Tolentino é um autor que me tem suscitado curiosidade. A abertura da Igreja para a sociedade como instituição feita de homens, e por isso, humanos e imperfeitos, torna em minha humilde opinião, esta sua abordagem à escrita, uma liberdade espiritual do sacerdote em busca da sua humanidade inserido nas comunidades. Escrever sobre temas que muitas vezes teríamos como profanos / distantes à igreja (sexo, relações, etc.) faz com que permaneça então, o que é no corpo do homem, o exercício da bondade e a assunção do amor para além da carne.

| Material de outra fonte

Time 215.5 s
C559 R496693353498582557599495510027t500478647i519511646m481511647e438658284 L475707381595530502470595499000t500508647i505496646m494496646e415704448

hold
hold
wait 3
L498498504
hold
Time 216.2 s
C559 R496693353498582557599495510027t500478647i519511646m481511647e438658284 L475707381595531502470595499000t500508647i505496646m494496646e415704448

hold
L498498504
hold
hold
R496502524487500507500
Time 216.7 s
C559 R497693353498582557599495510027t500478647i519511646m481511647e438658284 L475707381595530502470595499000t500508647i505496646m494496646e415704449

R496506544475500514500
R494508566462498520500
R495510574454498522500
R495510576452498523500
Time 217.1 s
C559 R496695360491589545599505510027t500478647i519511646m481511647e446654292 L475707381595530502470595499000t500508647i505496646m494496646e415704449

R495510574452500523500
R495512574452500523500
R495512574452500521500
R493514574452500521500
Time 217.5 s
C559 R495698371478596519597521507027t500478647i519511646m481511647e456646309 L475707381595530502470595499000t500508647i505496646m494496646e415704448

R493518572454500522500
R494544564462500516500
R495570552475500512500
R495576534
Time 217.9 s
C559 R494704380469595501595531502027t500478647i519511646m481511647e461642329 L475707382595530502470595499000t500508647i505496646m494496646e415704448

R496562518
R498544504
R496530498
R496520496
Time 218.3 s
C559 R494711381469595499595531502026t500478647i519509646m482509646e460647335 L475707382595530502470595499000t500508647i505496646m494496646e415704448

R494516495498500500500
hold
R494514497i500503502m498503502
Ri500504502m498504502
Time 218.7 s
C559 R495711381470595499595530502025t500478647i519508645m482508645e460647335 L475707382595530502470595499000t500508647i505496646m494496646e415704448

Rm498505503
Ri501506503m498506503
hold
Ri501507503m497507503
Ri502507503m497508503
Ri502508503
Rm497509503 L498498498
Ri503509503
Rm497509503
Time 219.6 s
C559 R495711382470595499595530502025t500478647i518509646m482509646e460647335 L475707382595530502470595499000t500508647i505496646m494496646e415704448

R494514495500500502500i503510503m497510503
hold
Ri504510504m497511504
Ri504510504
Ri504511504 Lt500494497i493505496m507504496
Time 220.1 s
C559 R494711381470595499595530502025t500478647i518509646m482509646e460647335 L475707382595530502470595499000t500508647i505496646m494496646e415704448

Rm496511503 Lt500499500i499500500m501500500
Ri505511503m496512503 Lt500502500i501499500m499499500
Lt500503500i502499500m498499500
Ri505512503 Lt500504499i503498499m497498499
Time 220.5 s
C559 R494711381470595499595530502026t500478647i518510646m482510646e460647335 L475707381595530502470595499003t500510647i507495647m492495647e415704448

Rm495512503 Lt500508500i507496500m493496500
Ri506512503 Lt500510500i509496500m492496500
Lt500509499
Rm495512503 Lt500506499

Em 2013, publica este A Papoila e o Monge. Obra que surgiu numa sequência fortuita de circunstâncias existenciais, uma delas sendo a conversa interminável sobre Kerouac. Esse episódio fortuito deu origem ao mergulho dele nos seus escritos, culminando no Book of Haikus. Neste livro de haikus, estarão em primeiro lugar, a amizade e o envolvimento com a arte (de dimensão existencial), duas componentes indestrinçáveis da experiência humana no universo deste autor. Também uma viagem ao Japão por convite do Centro Nacional de Cultura (durante a qual só conseguiu “estar”, não escrevendo uma linha sequer), se deve igualmente a uma experiência de leitura e da vivência cultural.

A beleza e simplicidade dos haikus, desvelam-no na condição de homem, e se não soubéssemos que seria um sacerdote a escrever, acreditaríamos ser um supremo amante da condição humana e do próximo, sem reservas.

Mesmo que faça frio

não aproximes do fogo

um coração de neve

O que buscamos

Uns nos outros

É sempre a noite.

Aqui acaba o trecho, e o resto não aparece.